Computational Complexity in Differential Privacy

This course has mostly focused on information theoretic upper and lower bounds. But even when a problem in data privacy is information theoretically solvable, there may be computational barriers to solving it quickly. Dwork, Naor, Reingold, Rothblum, and Vadhan showed that under certain cryptographic assumptions, general release mechanisms (such as the net mechanism) cannot be implemented in polynomial time. Ullman and Vadhan then extended this result even to show hardness for algorithms that release small conjunctions (of 2 literals!) using synthetic data as their output representation. This is a PCP reduction from the synthetic data hardness result of DNRRV. Of course, this hardness result is specific to the output representation, since we can efficiently release the (numeric) answers to all conjunctions of size 2 using the Laplace mechanism...

Privacy and Statistics

Smith studies the convergence rates of certain statistical estimators, and gives differentially private versions of these estimators which have the same (optimal) convergence rates. The theorem comes with certain technical conditions though (i.e. the dimension of the statistics can't be too large, epsilon can't be too small, etc.). Can you extend theorems like this to hold with less restrictive conditions? The theorems are also asymptotic, giving guarantees as the number of data points goes to infinity. How do they work in practice, with (finite) samples of real data? Compare the empirical performance of these optimal private statistical estimators with non-private versions.

Axiomatic Approaches to Privacy

Is differential privacy a good definition? Is it too strong? One way to formalize questions like this is to derive differential privacy as the solution to a set of axioms; then if you wish to weaken differential privacy, you can reduce the problem to objecting to one of the basic axioms. Kifer and Lin begin this process, but there's plenty of room here to explore.
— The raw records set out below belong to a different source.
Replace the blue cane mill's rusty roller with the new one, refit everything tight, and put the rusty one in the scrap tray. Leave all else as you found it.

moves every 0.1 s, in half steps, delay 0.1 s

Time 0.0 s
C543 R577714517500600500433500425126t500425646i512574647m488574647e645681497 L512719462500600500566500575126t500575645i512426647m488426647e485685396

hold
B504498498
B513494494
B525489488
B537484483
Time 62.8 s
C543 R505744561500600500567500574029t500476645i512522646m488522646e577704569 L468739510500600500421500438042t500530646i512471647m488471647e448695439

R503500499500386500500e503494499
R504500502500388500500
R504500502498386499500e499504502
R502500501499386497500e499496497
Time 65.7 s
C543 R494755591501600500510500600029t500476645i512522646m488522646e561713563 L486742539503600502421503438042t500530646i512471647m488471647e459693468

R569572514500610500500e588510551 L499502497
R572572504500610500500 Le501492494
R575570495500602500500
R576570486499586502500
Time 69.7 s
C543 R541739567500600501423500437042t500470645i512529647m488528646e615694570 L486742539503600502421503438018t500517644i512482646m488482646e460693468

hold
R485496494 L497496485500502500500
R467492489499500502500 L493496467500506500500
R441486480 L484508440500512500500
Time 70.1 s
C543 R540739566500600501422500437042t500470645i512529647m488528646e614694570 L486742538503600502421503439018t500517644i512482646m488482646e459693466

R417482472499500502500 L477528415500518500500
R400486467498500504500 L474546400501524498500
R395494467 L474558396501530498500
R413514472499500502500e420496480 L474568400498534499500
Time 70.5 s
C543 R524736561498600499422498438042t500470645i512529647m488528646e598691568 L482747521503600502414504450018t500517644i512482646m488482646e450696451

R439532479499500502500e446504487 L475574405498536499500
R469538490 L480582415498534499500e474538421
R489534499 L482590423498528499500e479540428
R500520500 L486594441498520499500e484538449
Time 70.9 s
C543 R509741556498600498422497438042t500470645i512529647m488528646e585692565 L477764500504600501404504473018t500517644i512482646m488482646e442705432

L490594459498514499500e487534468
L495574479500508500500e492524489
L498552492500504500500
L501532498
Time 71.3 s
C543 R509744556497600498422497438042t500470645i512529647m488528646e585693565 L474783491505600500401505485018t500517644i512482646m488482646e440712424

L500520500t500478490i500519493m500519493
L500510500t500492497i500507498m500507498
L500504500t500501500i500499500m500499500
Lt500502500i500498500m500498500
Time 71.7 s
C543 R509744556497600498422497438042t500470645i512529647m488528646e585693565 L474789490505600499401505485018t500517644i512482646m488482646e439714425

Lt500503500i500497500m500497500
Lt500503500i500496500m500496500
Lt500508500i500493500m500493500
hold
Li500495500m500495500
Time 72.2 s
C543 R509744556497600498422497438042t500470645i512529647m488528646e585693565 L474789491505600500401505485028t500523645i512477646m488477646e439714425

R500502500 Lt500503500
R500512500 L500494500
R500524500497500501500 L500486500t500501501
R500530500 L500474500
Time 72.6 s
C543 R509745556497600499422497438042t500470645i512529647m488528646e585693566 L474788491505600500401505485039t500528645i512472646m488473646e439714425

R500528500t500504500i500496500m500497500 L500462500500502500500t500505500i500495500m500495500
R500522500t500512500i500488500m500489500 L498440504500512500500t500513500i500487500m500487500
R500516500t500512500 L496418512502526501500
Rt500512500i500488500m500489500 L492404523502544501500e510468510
Private Programming Languages and Implementations

Wouldn't it be nice if you could just write a program and be guaranteed that it was privacy preserving, instead of having to prove a theorem every time you come up with some algorithm? Thats the idea behind differentially private programming languages. There are now several such languages: Pinq, Airavat, and (here at Penn) Fuzz. One thing you have to worry about in practice are side channel attacks, recently studied by Haeberlen, Pierce, and Narayan. What are the limitations of these languages? What can you implement in them, and what can't you? Are these really limitations, or can you get around them with clever implementations? How might you extend these languages, and are there other attacks you might be able to mount?

Testing Function Sensitivity

Jha and Raskhodnikova give algorithms for testing the global sensitivity of a function, and for reconstructing insensitive functions given only black-box access to a (possibly) sensitive function. But global sensitivity is not the only relevant parameter in differential privacy. For example, Nissim, Raskhodnikova, and Smith introduce smooth sensitivity, which can in many cases be much lower than the global sensitivity of a function. Can similar techniques be applied to smooth sensitivity?